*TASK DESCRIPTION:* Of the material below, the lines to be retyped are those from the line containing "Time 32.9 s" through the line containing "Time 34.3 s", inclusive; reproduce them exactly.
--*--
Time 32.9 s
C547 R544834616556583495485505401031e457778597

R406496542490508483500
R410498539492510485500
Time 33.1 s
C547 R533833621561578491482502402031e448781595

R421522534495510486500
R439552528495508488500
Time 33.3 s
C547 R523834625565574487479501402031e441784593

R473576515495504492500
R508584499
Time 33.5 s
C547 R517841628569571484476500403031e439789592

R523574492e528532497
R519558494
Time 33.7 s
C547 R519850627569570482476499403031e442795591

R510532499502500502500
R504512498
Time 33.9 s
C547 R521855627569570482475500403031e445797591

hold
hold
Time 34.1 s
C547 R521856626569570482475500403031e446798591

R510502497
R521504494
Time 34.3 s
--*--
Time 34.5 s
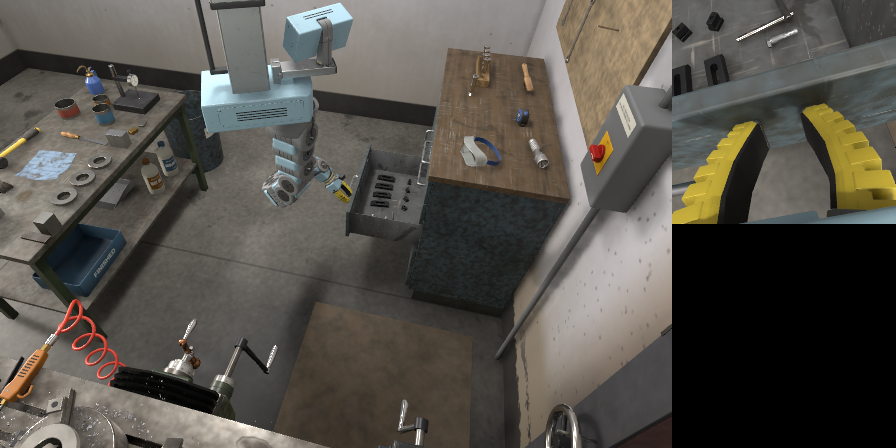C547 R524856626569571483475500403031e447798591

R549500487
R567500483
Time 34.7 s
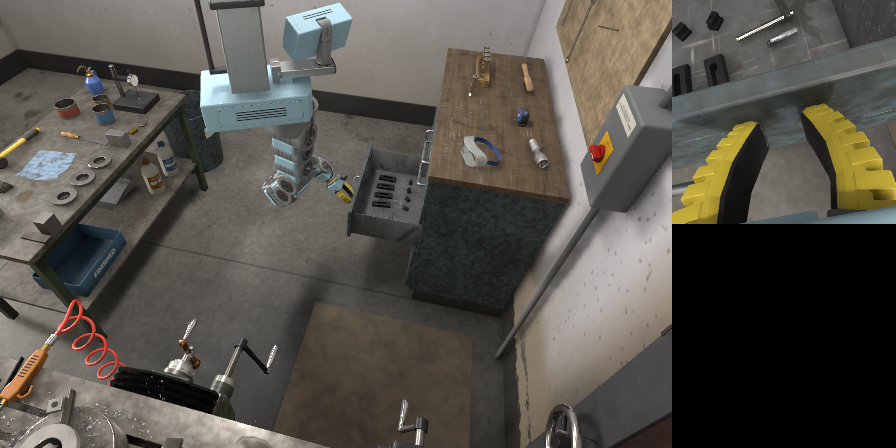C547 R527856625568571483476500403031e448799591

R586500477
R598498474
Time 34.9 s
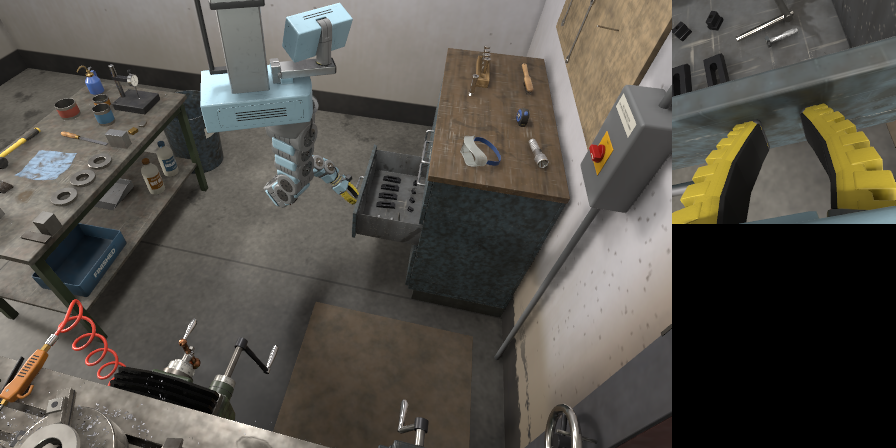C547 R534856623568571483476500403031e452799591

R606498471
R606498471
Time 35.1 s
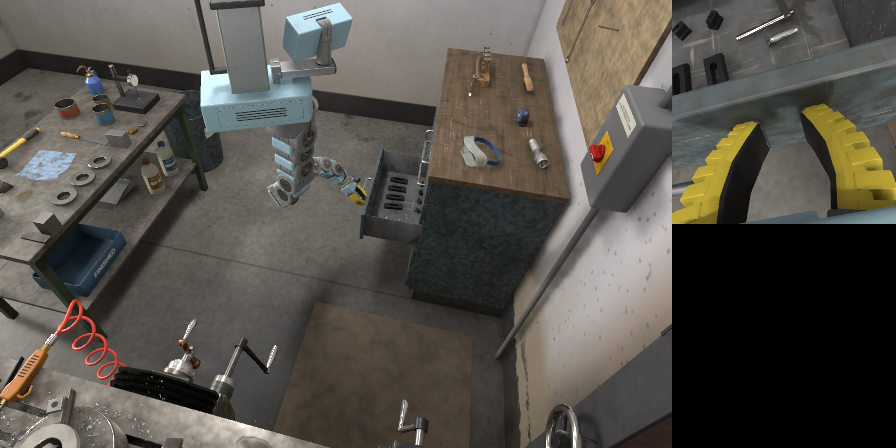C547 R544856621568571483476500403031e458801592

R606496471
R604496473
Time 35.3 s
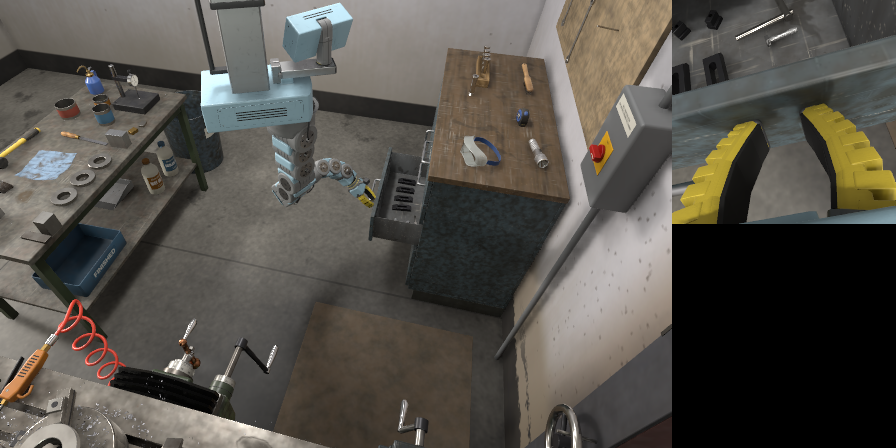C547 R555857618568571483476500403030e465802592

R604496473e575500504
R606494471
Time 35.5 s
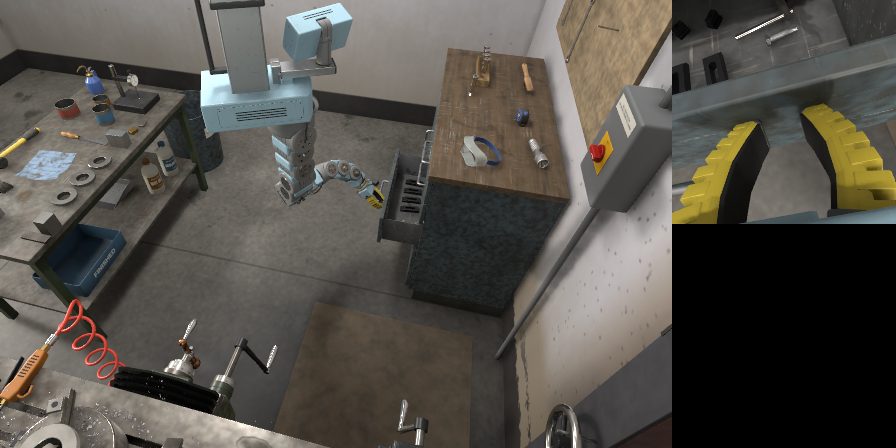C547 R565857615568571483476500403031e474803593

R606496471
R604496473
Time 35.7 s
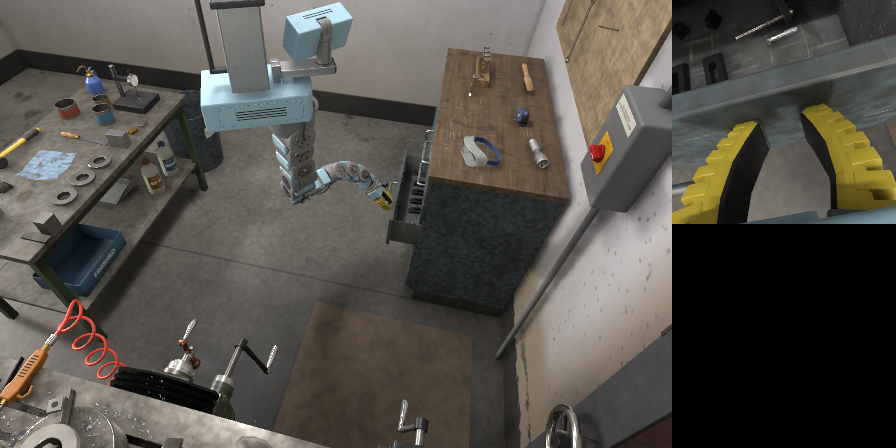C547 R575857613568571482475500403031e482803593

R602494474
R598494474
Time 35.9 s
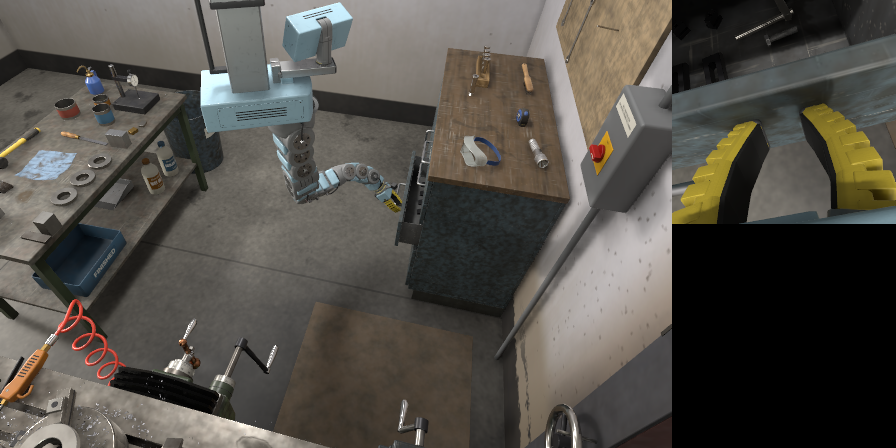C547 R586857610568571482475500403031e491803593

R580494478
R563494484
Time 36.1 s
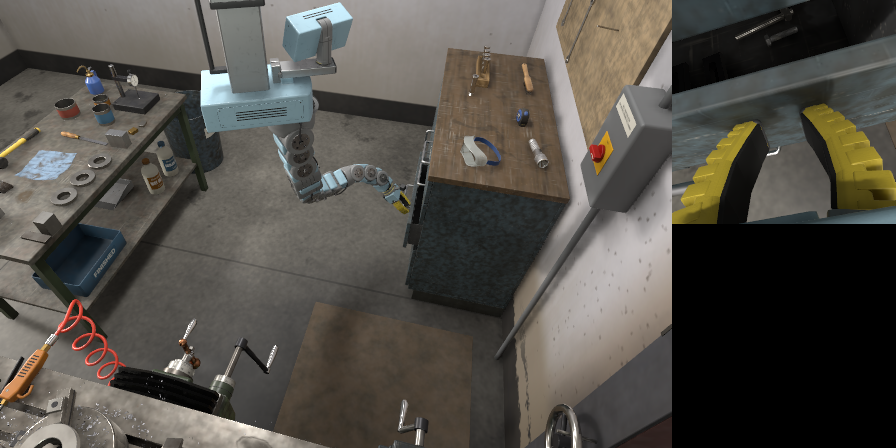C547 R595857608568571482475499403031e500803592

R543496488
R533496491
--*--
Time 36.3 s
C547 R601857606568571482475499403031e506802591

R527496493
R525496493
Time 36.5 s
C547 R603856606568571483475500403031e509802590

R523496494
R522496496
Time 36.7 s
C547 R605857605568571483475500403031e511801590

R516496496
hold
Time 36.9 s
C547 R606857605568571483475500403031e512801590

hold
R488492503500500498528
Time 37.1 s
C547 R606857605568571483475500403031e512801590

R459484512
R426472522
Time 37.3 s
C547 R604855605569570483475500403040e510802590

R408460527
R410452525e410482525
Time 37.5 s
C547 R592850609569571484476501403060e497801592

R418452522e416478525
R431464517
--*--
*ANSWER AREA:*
Time 32.9 s
C547 R544834616556583495485505401031e457778597

R406496542490508483500
R410498539492510485500
Time 33.1 s
C547 R533833621561578491482502402031e448781595

R421522534495510486500
R439552528495508488500
Time 33.3 s
C547 R523834625565574487479501402031e441784593

R473576515495504492500
R508584499
Time 33.5 s
C547 R517841628569571484476500403031e439789592

R523574492e528532497
R519558494
Time 33.7 s
C547 R519850627569570482476499403031e442795591

R510532499502500502500
R504512498
Time 33.9 s
C547 R521855627569570482475500403031e445797591

hold
hold
Time 34.1 s
C547 R521856626569570482475500403031e446798591

R510502497
R521504494
Time 34.3 s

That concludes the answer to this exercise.